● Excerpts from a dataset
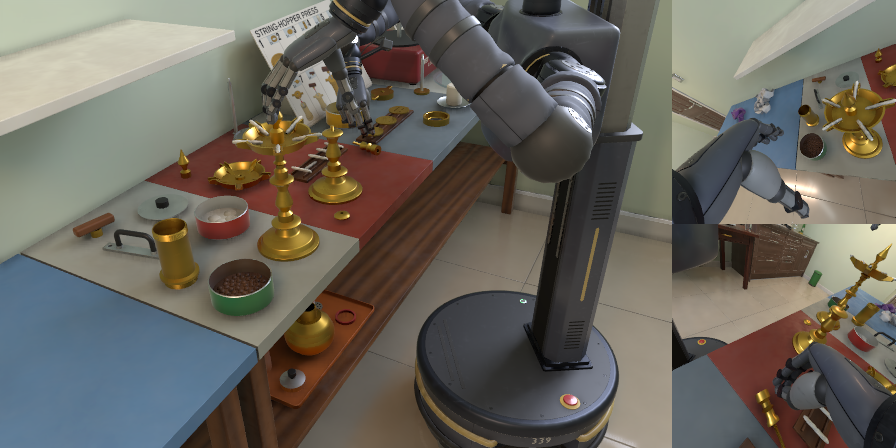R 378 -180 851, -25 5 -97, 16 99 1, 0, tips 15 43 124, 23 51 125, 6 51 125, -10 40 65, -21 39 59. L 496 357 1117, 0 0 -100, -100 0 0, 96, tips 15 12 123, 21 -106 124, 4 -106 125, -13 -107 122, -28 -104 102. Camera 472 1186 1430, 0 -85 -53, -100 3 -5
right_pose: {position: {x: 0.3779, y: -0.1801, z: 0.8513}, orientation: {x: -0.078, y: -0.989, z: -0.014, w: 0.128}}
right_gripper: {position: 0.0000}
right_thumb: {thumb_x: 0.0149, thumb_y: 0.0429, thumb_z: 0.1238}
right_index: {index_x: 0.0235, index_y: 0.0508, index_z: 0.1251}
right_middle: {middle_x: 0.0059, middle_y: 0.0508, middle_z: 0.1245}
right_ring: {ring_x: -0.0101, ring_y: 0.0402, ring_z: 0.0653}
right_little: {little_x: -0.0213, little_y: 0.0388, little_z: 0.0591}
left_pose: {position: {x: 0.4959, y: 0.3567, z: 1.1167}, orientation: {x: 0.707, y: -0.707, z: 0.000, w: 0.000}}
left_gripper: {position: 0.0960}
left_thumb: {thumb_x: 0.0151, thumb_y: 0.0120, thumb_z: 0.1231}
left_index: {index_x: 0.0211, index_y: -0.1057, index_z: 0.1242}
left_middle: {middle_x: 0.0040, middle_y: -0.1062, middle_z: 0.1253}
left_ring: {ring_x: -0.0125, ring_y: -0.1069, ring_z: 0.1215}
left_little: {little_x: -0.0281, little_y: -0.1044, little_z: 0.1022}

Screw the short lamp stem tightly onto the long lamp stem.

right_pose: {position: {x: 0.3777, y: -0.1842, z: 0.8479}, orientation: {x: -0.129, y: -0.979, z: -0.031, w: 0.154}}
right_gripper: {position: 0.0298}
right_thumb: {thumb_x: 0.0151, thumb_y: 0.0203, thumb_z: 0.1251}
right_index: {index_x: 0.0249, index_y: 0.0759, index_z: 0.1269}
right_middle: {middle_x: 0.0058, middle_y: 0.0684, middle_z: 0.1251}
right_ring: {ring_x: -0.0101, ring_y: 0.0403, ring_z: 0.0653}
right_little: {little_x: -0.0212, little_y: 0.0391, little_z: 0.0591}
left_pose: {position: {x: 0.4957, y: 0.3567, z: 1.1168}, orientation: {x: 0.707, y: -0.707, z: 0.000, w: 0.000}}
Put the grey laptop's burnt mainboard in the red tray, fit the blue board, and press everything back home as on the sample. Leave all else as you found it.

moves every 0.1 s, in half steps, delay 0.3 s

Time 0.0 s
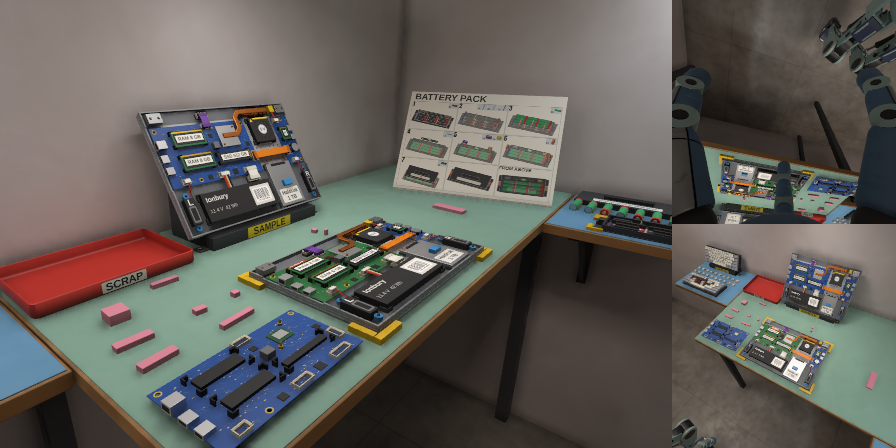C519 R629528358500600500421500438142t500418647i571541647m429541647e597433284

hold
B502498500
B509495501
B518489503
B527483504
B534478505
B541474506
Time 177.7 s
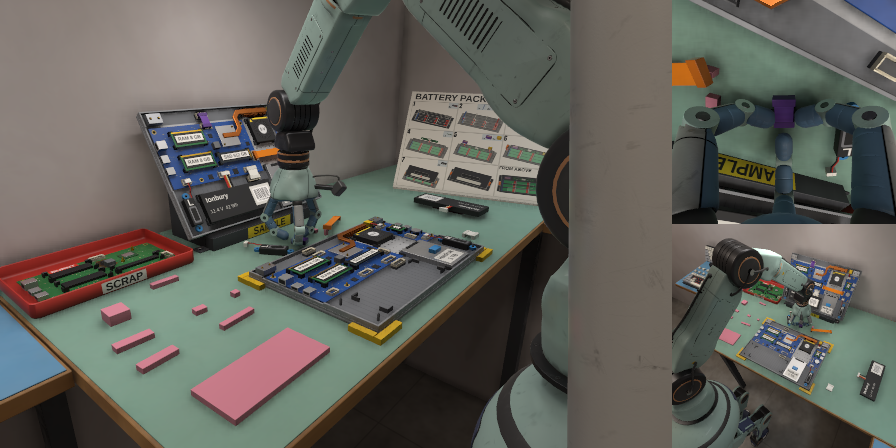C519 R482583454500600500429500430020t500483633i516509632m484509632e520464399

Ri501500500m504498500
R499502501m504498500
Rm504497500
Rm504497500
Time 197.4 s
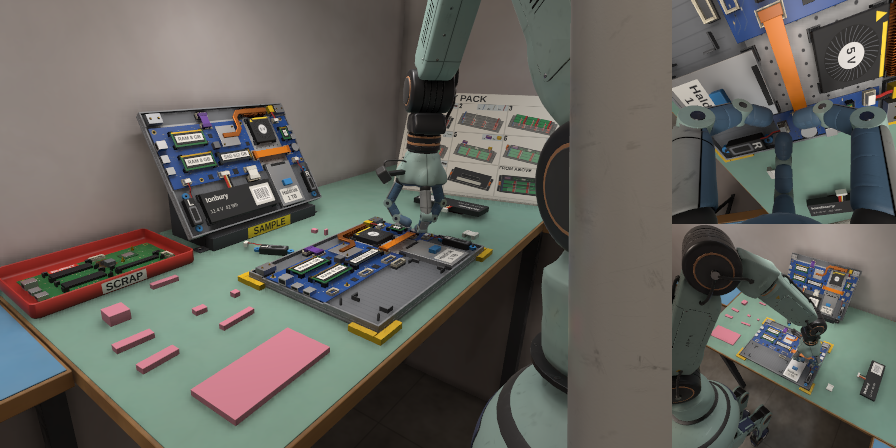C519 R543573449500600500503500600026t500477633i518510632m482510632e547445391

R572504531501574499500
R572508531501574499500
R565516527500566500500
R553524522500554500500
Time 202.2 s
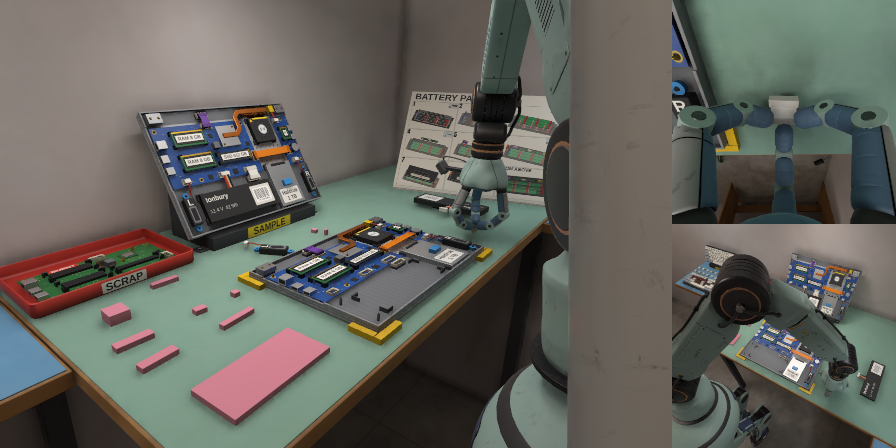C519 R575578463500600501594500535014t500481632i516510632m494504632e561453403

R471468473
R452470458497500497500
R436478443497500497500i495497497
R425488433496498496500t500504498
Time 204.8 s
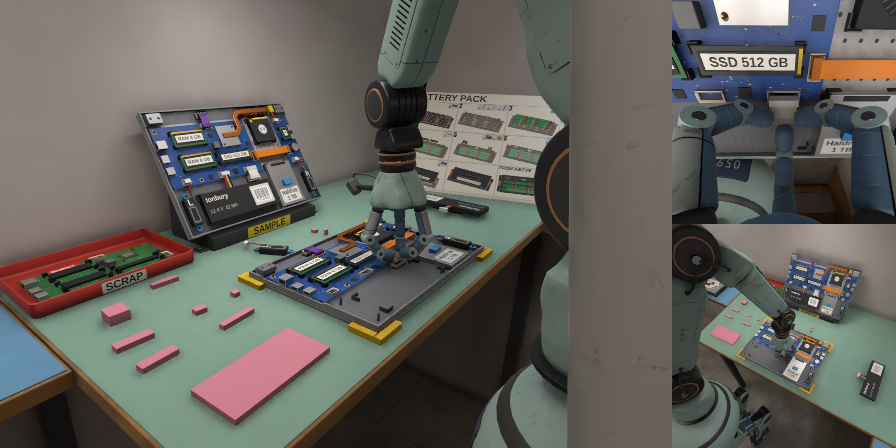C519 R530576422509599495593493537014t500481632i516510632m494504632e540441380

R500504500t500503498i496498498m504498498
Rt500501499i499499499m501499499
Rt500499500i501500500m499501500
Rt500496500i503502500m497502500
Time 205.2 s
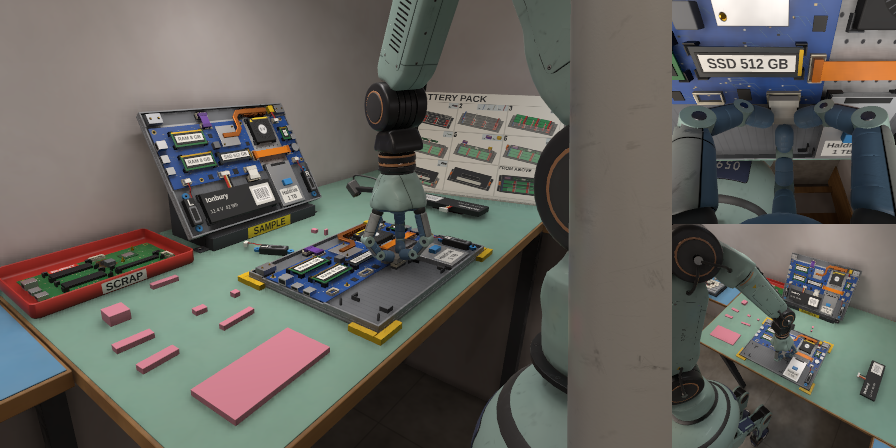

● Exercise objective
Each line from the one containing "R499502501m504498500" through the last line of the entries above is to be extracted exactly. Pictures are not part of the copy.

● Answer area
R499502501m504498500
Rm504497500
Rm504497500
Time 197.4 s
C519 R543573449500600500503500600026t500477633i518510632m482510632e547445391

R572504531501574499500
R572508531501574499500
R565516527500566500500
R553524522500554500500
Time 202.2 s
C519 R575578463500600501594500535014t500481632i516510632m494504632e561453403

R471468473
R452470458497500497500
R436478443497500497500i495497497
R425488433496498496500t500504498
Time 204.8 s
C519 R530576422509599495593493537014t500481632i516510632m494504632e540441380

R500504500t500503498i496498498m504498498
Rt500501499i499499499m501499499
Rt500499500i501500500m499501500
Rt500496500i503502500m497502500
Time 205.2 s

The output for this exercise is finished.